Red should have known better than to make a deal with a scorpion.
Orange excels at finding ways to make even the most ostensibly loathsome characters sympathetic. Gross Pornstache is really lonely under all that bluster! Prison is the only place misogynist Healy doesn’t feel like a loser! Corrupt Fig wants a baby, but she’s caught in a loveless marriage with a closeted gay man! (Really throws into relief her whole “I’m not your mommy” outburst from episode 2, doesn’t it?) But some people, it seems, are just sociopaths — meticulous, casually cruel monsters with claws and stingers and no remorse whatsoever.

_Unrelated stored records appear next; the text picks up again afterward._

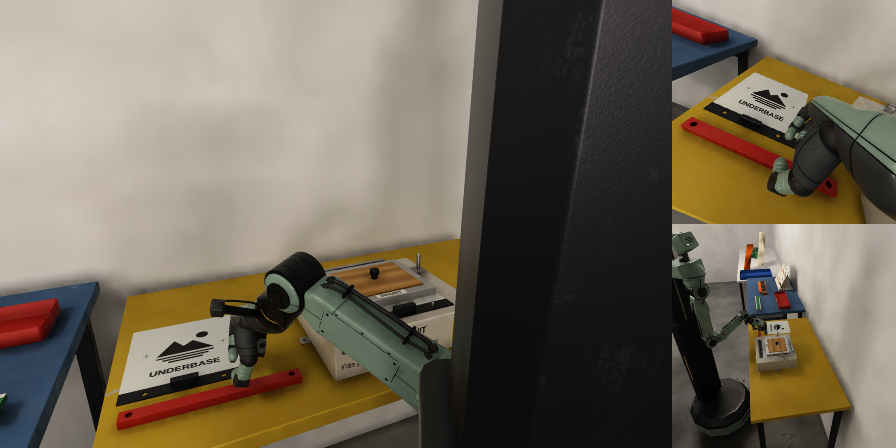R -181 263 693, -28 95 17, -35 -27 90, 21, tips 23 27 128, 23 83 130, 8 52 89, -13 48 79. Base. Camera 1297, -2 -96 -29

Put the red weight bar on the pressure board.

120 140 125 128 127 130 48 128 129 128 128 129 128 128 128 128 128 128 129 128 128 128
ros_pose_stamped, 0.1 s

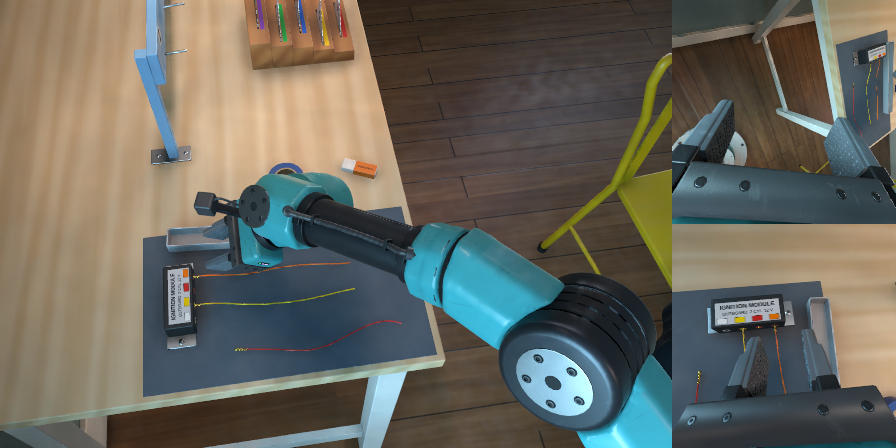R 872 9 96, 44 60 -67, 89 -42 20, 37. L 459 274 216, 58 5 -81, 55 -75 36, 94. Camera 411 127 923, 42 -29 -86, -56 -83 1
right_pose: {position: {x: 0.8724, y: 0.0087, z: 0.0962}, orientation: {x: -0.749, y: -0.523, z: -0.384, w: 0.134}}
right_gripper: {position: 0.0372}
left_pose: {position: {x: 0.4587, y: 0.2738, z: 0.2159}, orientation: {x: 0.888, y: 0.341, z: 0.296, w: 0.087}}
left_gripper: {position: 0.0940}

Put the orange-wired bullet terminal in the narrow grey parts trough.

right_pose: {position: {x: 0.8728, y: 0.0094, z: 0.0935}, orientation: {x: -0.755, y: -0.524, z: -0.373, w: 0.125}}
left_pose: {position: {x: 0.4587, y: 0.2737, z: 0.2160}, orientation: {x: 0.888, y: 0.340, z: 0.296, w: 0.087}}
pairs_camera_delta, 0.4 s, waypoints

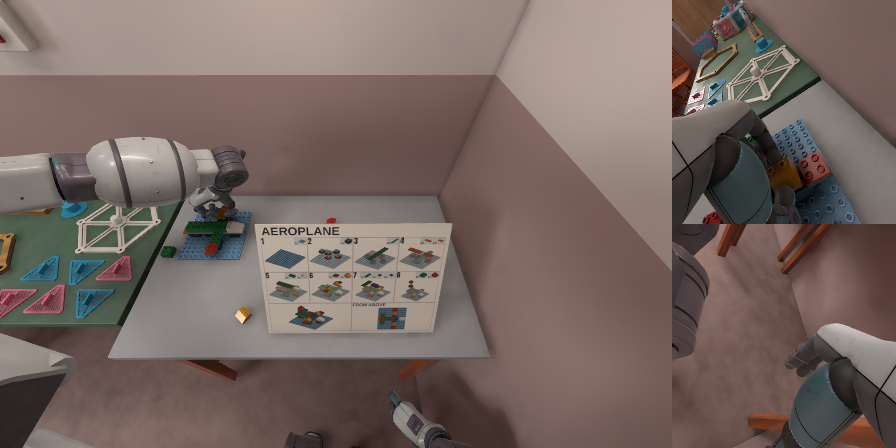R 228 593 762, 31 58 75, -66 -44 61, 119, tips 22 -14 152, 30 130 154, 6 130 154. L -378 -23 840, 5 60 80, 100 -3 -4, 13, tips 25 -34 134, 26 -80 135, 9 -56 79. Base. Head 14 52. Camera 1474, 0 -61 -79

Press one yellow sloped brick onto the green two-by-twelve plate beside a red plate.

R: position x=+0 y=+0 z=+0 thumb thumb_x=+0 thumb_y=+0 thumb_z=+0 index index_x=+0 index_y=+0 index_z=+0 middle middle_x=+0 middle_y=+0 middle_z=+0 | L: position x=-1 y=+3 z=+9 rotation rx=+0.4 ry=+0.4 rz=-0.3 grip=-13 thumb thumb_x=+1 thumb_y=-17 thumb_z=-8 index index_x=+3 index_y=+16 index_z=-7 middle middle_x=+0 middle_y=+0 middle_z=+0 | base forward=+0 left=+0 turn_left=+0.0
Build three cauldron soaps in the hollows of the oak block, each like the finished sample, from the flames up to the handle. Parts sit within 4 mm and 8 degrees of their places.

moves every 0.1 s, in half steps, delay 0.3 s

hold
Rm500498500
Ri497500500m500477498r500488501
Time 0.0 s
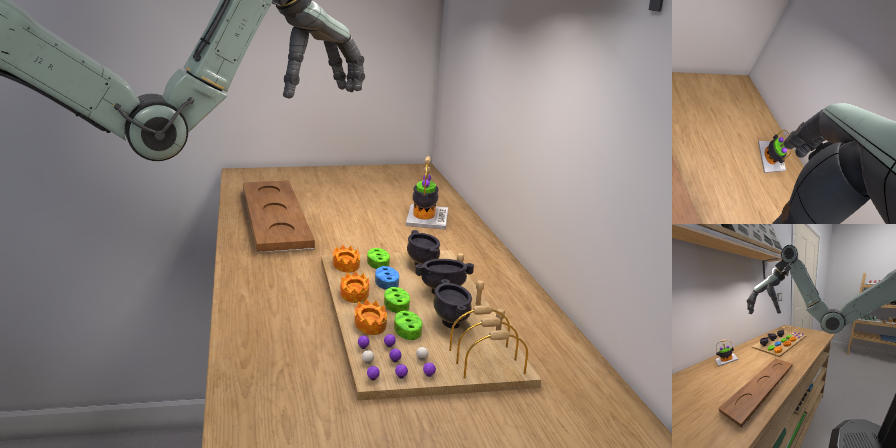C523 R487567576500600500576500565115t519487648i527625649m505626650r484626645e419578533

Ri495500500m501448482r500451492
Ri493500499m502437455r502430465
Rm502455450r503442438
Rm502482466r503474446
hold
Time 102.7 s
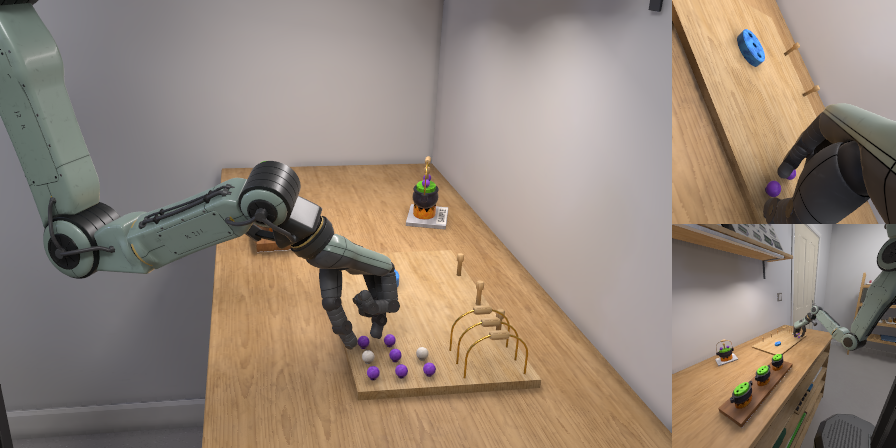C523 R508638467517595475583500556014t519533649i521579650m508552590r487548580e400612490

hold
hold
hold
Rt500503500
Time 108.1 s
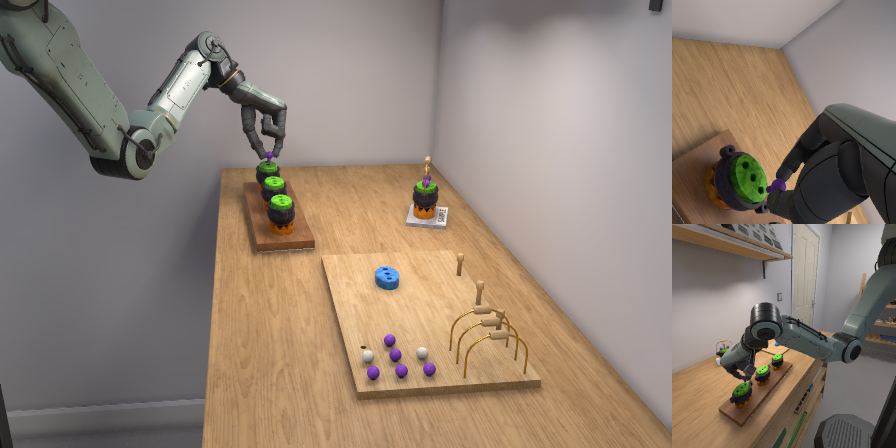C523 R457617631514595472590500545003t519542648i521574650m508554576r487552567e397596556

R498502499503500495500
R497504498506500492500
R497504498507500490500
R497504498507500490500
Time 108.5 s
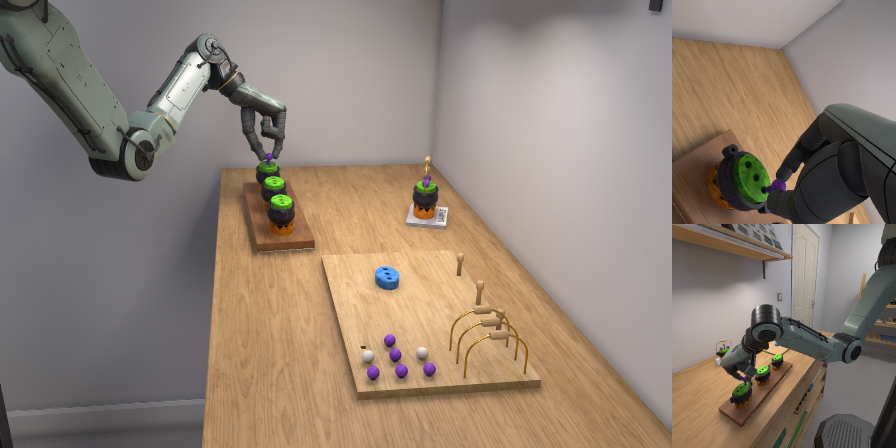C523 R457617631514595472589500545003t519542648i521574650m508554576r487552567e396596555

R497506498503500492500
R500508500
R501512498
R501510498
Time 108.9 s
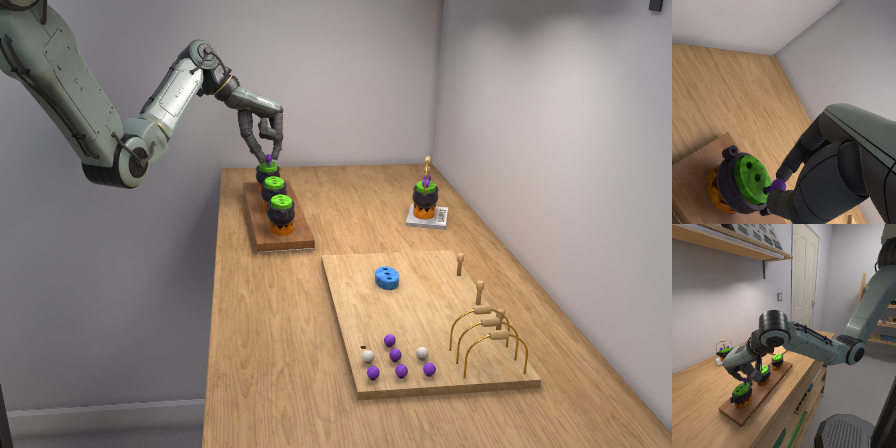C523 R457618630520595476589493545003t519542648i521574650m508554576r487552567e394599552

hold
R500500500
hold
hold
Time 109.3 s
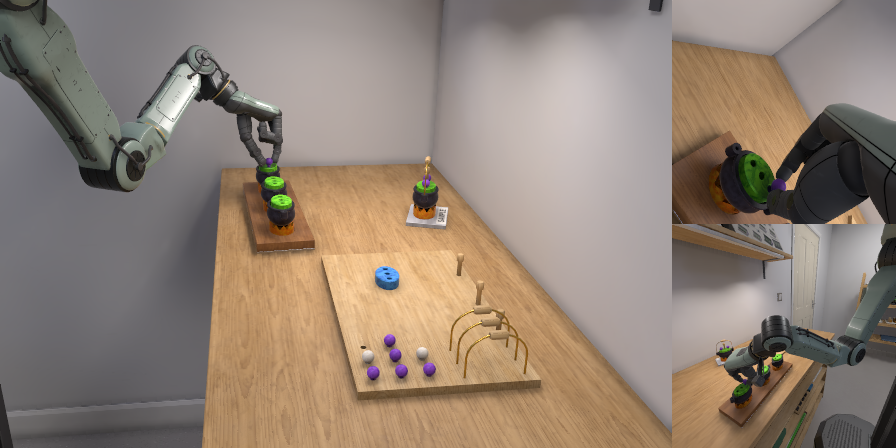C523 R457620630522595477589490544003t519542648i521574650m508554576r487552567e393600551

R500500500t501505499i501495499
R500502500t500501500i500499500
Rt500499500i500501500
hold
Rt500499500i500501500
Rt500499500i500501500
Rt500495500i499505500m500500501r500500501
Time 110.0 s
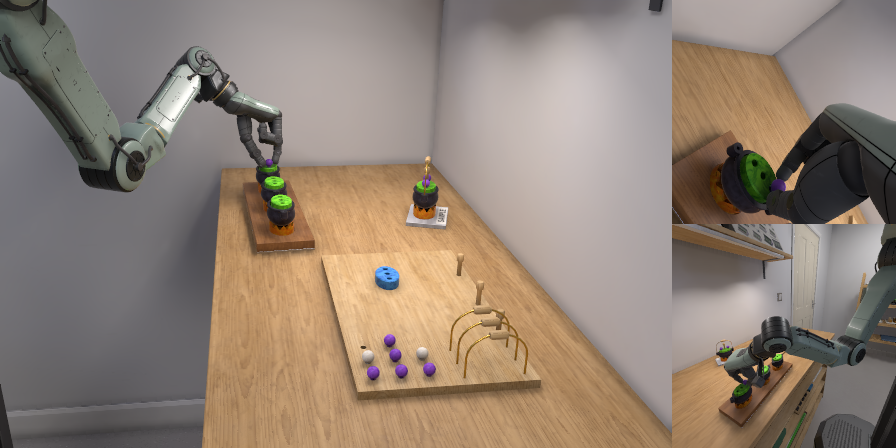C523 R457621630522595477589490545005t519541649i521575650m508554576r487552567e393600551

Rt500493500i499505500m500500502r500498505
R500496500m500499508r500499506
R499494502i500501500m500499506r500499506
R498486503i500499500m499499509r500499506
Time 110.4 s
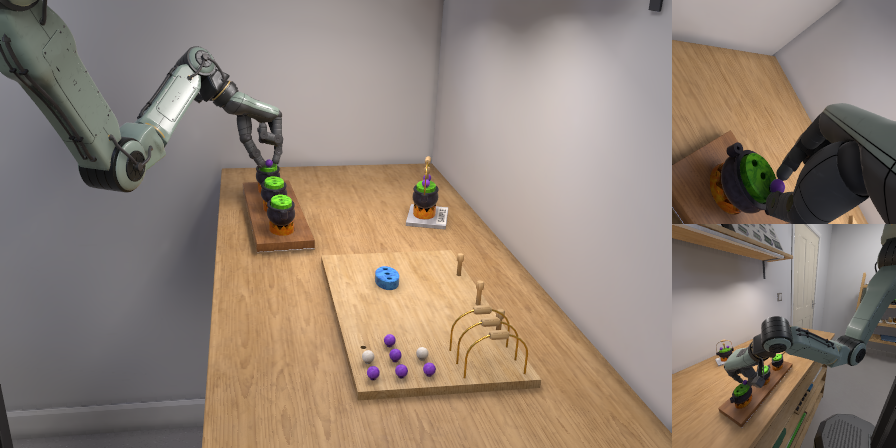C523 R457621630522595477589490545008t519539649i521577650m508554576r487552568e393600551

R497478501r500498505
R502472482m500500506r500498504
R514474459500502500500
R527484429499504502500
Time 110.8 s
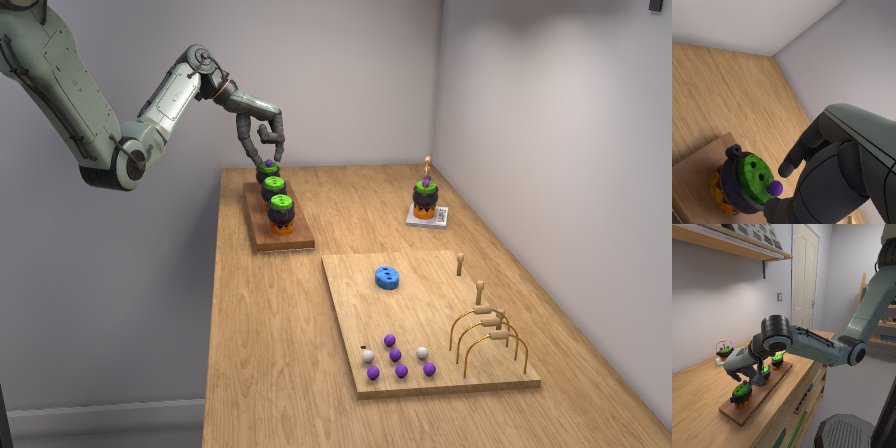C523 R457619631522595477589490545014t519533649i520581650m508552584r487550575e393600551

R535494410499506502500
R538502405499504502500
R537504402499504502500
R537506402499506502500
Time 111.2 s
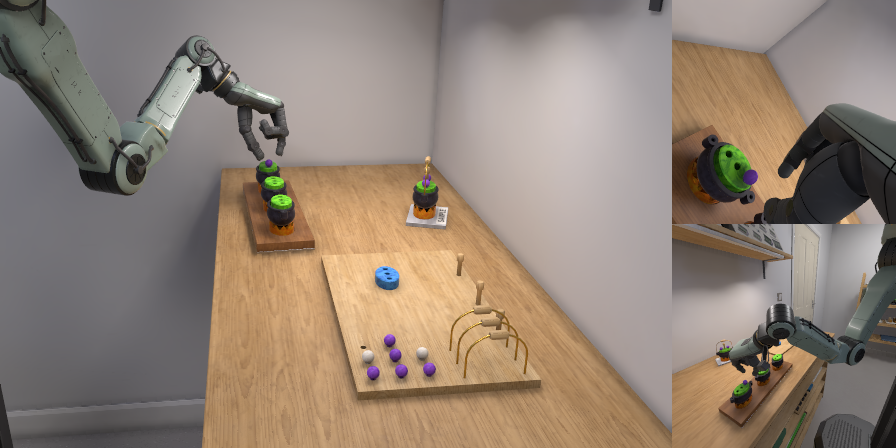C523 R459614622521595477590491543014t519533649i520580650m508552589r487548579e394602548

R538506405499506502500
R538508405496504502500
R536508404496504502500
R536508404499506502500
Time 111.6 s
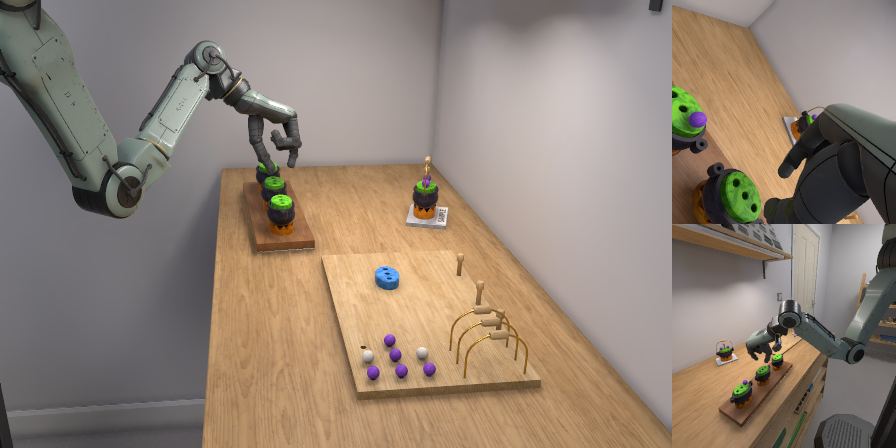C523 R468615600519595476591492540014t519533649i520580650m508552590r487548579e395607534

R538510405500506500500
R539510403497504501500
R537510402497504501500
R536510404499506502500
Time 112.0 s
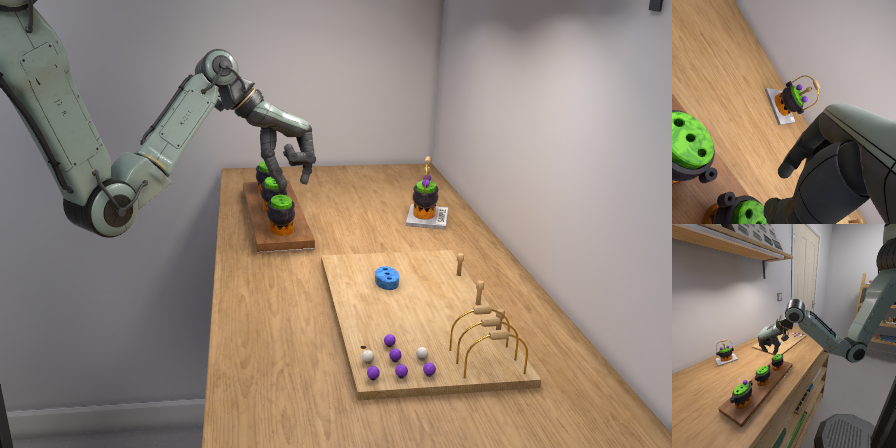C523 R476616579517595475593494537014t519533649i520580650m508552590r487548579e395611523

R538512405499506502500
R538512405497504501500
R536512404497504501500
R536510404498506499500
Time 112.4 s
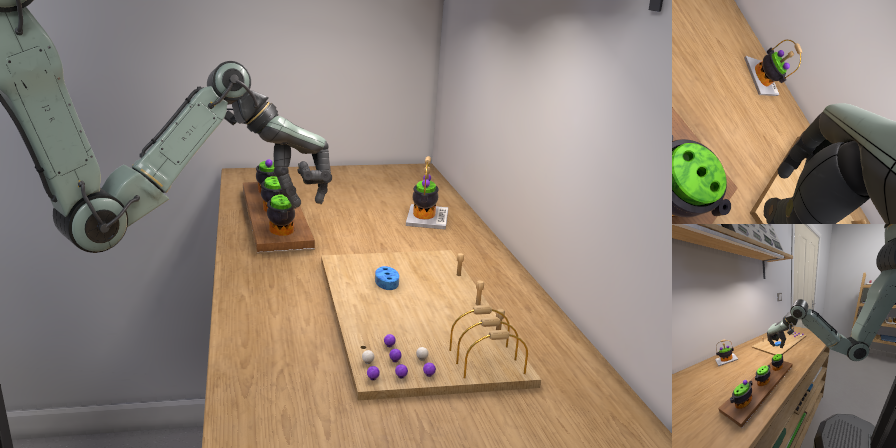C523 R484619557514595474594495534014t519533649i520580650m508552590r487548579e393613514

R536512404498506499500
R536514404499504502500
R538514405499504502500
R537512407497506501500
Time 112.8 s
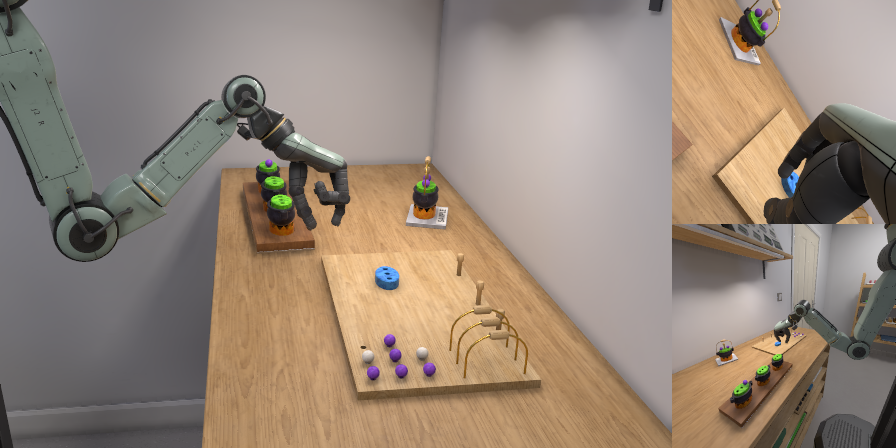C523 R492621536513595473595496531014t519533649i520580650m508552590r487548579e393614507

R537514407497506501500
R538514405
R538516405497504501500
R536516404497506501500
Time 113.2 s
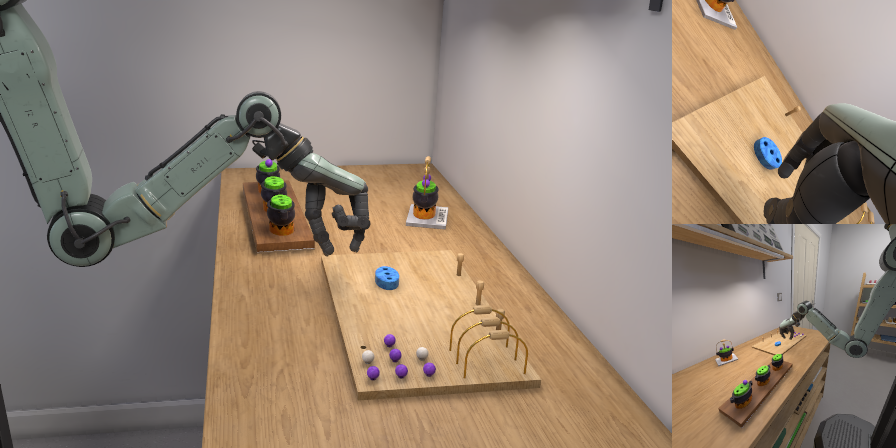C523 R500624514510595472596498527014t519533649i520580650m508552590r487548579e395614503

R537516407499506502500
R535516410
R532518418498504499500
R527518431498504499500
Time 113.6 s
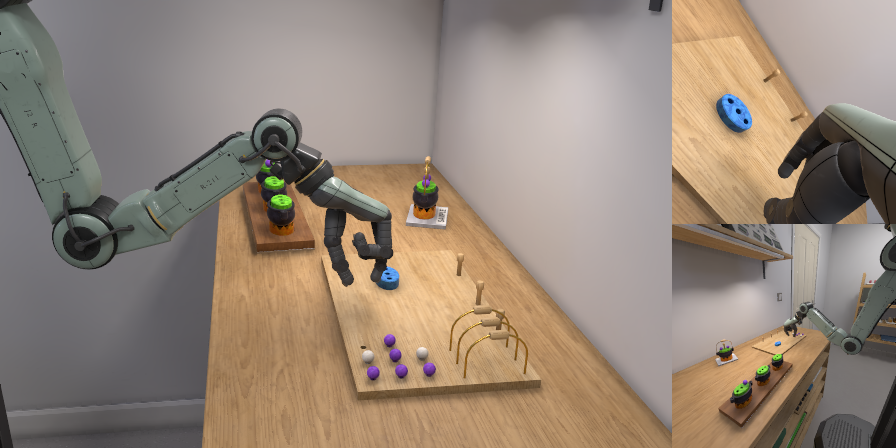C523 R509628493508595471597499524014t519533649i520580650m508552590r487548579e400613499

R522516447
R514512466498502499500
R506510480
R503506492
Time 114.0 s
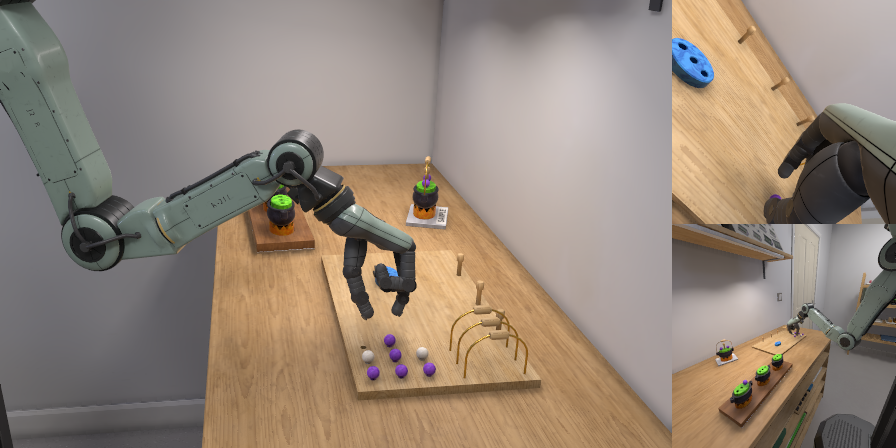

Some people, in other words, are Vee: a drug lord who uses children to do her dirty work, convinces those children she cares about them, then tosses them aside without a second thought when they’re no longer useful to her. And those are the lucky ones. Woe betide the Vee protégé who tries to flee the nest in favor of founding his own drug den. Episode 2 of this season established that Taystee’s makeshift family fell apart when her foster brother R.J. was shot by the police; episode 12 reveals that the hit was organized by Vee herself, and carried out only after she’d first slept with her ersatz son. (An appropriate end, perhaps, for an Oedipal story in which there’s no father figure to be murdered.)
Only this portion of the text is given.